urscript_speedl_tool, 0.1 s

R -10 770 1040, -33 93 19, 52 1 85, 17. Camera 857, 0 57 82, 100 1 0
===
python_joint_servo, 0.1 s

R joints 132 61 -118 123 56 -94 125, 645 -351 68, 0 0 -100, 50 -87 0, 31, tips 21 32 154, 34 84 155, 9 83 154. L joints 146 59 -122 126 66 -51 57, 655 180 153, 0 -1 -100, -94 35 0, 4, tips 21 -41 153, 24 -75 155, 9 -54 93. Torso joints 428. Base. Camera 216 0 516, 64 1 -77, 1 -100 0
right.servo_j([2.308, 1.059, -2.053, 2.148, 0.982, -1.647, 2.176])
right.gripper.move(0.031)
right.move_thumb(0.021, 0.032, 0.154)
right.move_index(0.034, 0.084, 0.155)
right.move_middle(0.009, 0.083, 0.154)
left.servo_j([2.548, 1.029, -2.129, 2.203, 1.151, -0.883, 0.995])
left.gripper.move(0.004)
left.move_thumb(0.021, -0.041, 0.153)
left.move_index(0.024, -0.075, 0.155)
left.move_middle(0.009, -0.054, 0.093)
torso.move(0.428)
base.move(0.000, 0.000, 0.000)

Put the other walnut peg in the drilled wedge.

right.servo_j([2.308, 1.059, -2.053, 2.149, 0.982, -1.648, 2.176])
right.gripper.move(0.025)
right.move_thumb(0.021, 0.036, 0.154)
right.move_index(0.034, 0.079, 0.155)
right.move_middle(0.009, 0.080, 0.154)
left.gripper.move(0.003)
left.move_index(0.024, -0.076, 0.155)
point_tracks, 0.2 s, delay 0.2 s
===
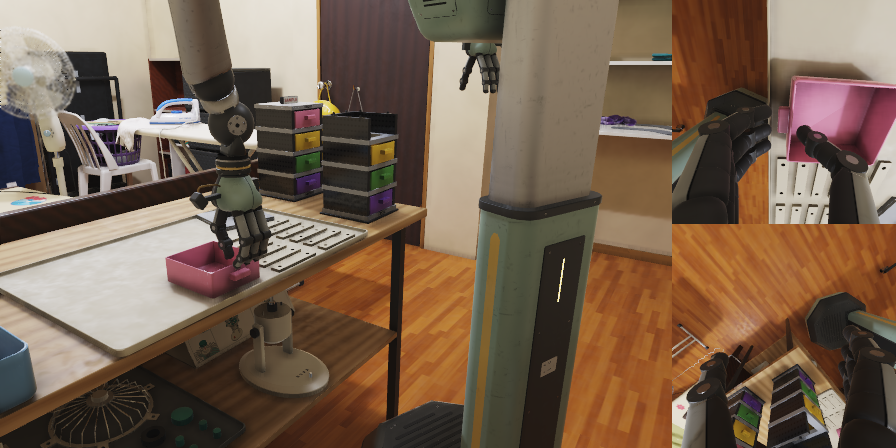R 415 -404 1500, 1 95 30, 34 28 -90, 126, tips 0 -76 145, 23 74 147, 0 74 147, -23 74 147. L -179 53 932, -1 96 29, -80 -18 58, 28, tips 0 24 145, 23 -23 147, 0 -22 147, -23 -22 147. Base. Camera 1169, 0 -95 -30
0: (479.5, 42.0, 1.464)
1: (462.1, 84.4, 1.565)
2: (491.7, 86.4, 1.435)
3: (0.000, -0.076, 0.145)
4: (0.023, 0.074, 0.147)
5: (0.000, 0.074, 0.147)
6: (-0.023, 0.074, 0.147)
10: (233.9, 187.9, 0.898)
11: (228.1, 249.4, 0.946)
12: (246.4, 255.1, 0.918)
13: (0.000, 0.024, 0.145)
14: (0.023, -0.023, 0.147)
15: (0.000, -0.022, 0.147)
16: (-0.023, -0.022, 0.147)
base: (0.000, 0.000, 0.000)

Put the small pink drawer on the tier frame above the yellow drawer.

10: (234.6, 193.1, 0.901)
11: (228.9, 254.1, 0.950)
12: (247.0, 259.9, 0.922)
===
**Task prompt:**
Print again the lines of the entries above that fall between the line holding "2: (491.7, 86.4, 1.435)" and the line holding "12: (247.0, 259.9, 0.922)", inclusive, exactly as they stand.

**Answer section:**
2: (491.7, 86.4, 1.435)
3: (0.000, -0.076, 0.145)
4: (0.023, 0.074, 0.147)
5: (0.000, 0.074, 0.147)
6: (-0.023, 0.074, 0.147)
10: (233.9, 187.9, 0.898)
11: (228.1, 249.4, 0.946)
12: (246.4, 255.1, 0.918)
13: (0.000, 0.024, 0.145)
14: (0.023, -0.023, 0.147)
15: (0.000, -0.022, 0.147)
16: (-0.023, -0.022, 0.147)
base: (0.000, 0.000, 0.000)

Put the small pink drawer on the tier frame above the yellow drawer.

10: (234.6, 193.1, 0.901)
11: (228.9, 254.1, 0.950)
12: (247.0, 259.9, 0.922)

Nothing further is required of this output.